Re: Laurel and Hardy Live on.........

Sorry about this, Harry, but your French leaves a lot to be desired.

Le bobby Fracais? (Francais) has besoin des Specaveurs? (ha besoin des Specsaveurs) et un wet fingair? (et un doigt umide).

I, too, suffer a leetle bit from senility, Harry. Today I went into the kitchen to make a cup of tea. Boiled the water, made the tea and then................ found myself back in my living room with the kettle in my hand!

Re: Laurel and Hardy Live on.........

Je see rien wrong avec mon Franglais matey - but I overheard an exchange yesterday between a pair of senior neighbours suggested that there was not a meeting of minds.

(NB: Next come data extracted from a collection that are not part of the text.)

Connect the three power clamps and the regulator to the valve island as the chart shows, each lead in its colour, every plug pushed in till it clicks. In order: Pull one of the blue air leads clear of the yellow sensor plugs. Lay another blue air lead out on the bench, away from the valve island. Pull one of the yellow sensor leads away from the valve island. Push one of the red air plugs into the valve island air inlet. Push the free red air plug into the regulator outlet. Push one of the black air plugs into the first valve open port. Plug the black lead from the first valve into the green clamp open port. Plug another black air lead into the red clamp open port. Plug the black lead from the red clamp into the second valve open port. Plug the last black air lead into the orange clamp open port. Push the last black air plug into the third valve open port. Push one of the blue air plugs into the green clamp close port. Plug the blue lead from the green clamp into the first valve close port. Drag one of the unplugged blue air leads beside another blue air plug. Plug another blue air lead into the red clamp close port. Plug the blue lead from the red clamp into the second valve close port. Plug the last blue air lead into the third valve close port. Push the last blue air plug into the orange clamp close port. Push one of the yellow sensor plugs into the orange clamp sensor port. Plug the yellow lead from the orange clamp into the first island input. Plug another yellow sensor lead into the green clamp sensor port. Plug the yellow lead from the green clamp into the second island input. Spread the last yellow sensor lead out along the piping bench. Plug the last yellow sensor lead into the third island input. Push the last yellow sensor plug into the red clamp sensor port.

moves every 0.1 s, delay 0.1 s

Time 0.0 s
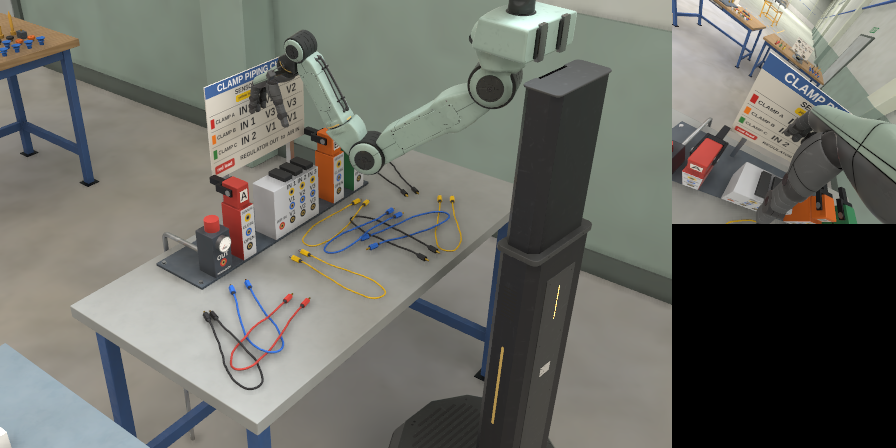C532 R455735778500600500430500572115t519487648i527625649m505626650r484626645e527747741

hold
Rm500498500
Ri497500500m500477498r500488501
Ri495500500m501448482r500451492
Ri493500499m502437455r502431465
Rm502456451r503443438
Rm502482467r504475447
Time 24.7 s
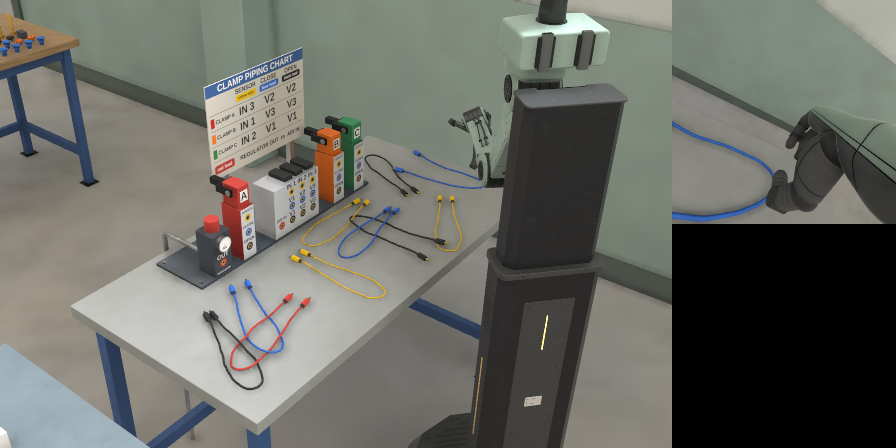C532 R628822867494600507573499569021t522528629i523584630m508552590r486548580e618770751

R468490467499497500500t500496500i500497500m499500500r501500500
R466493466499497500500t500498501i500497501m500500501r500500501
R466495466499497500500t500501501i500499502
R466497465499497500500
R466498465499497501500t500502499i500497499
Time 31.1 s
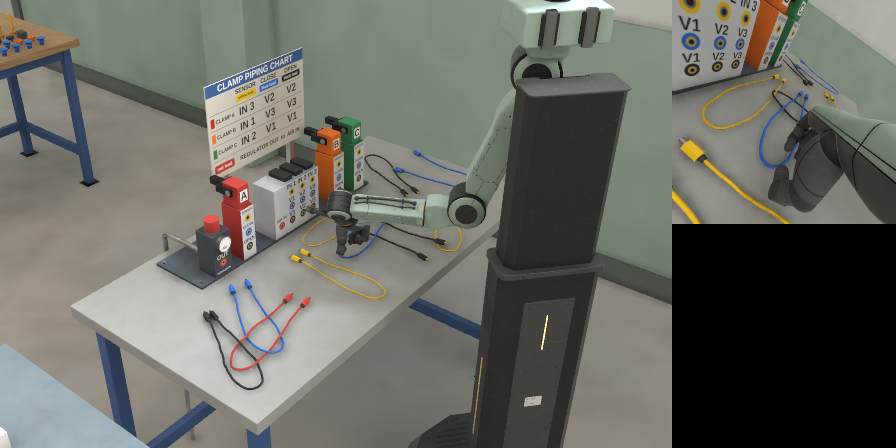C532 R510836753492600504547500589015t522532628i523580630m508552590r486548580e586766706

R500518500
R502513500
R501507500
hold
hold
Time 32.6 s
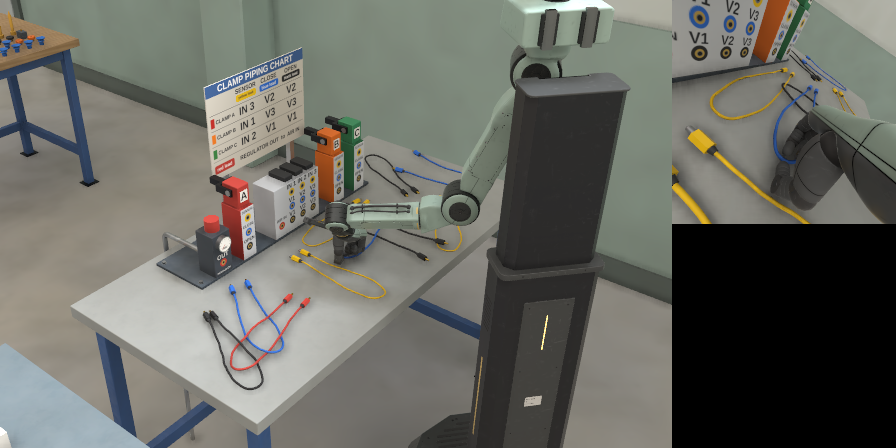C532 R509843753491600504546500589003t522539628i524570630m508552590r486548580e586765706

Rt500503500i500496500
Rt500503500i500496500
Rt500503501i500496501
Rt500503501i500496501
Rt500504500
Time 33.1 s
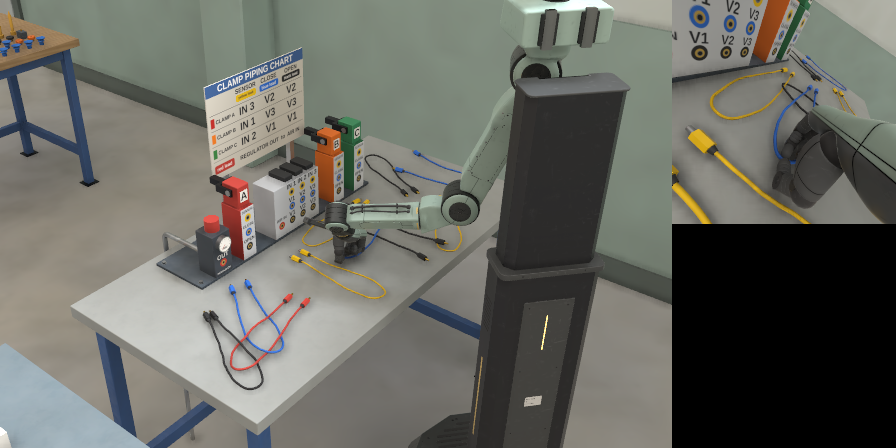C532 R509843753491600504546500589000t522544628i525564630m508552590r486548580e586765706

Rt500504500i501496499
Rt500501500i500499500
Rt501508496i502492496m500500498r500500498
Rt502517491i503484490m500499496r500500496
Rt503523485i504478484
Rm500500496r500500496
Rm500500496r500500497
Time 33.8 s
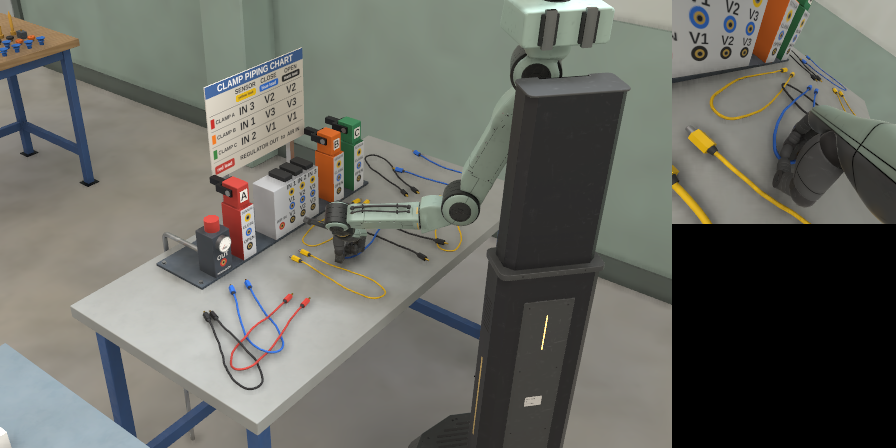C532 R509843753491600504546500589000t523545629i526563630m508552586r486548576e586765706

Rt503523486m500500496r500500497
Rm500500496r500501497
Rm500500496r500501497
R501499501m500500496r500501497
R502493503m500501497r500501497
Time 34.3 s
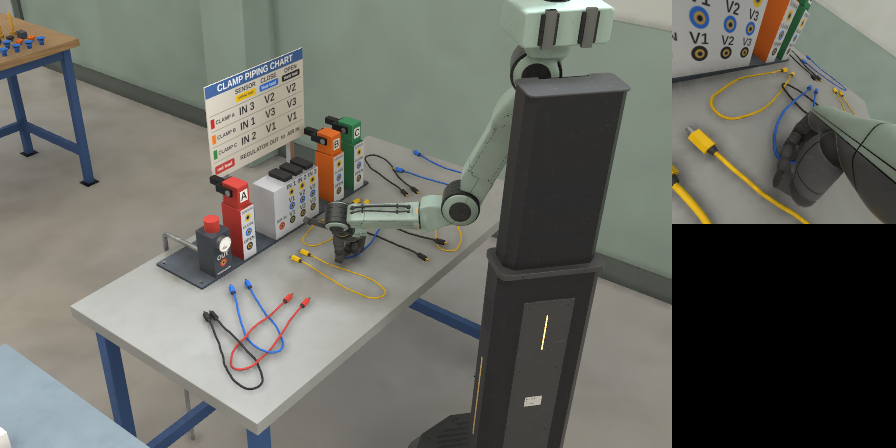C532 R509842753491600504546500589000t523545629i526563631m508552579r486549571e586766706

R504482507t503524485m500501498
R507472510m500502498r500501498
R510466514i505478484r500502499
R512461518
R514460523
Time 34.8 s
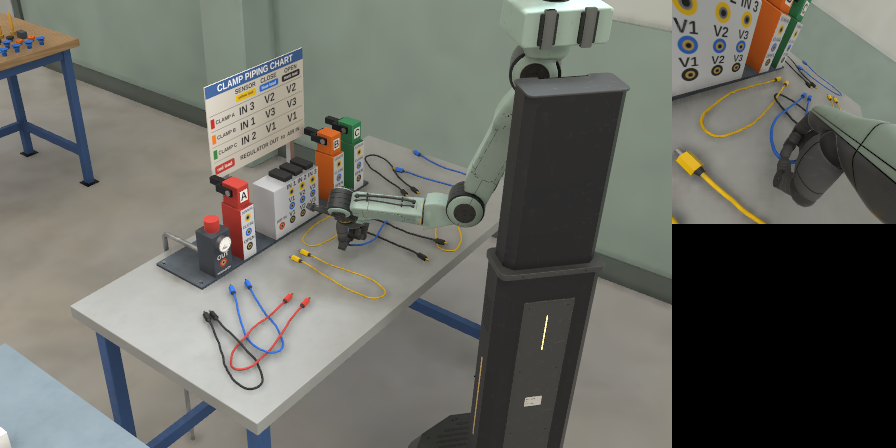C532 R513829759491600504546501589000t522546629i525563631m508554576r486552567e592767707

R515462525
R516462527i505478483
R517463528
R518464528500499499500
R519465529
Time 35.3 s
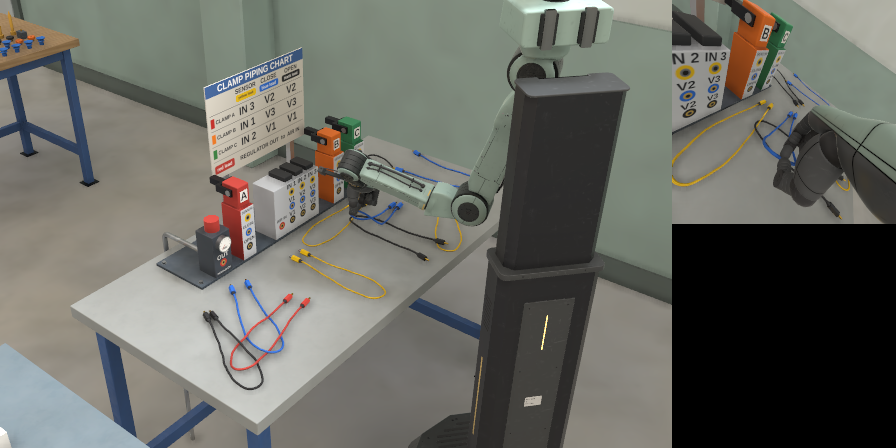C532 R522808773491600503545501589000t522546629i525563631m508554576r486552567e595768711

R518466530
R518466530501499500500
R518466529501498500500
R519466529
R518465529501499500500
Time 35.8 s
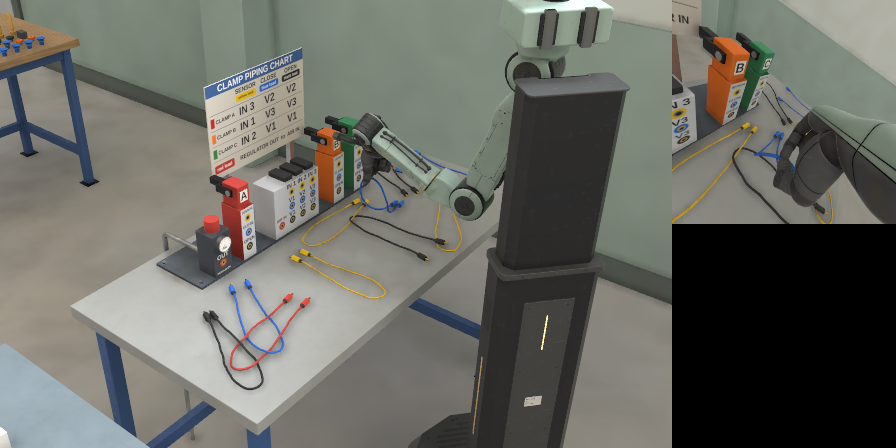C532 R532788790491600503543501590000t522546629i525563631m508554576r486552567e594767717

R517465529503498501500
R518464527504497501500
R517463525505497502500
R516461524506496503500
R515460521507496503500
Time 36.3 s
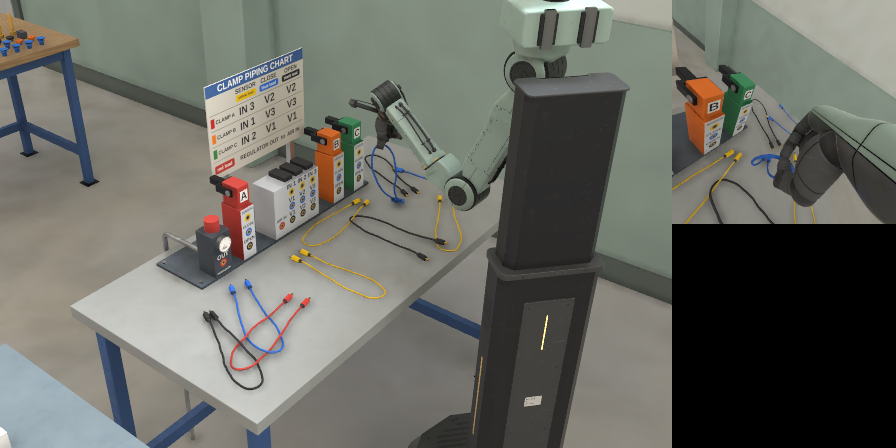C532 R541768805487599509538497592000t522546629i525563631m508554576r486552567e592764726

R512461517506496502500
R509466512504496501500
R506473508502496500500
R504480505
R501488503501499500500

A neighbour - let's call him "A" - was gathering up leaves to put in his green bin, so that he be sure that he was getting full value, because we now need to pay a fee for our garden waste bins and it was due to be emptied today. A passing neighbour ("B") called to him, "Do you want me to stand in it?"

Neighbour A was clearly non-plussed - and just looked at B as if he had gone off his head. As B passed me he said, "I usually have to stand in ours to compress the stuff in it." He didn't, however, explain how he manages to do it.

It took me back to my childhood when a chap who kept the toffee shop in Pocket Nook became fleetingly famous because he could do a standing jump from a barrel into another barrel.

Ah, the old days.

Re: Laurel and Hardy Live on.........

Harry, do you really have to pay to have your garden waste collected and taken away? You should ask for a reduction in your council tax. Why? Because the local council should be converting it to compost and flogging it to the companies who bag it and sell it to the public as John Innes No 2. That's what Manchester does. They have a mountain of the stuff. Reportedly 20,000 tons of compost at any one time. Put in a Freedom of Information request at your next local council meeting. They cannot, by law, refuse to supply an answer. There are now some councils in England which refuse to collect any more garden waste. There is so much put out by local householders they cannot process the stuff anymore. I'm thinking a sending a letter to Manchester Council asking them to offer large bags of the compost they are now having difficulties disposing of, to Manchester inhabitants at a nominal cost. The compost now being sold in Garden Centres and other places, is only our garden waste coming back to us but also putting money into the companies who flog it to an unsuspecting public.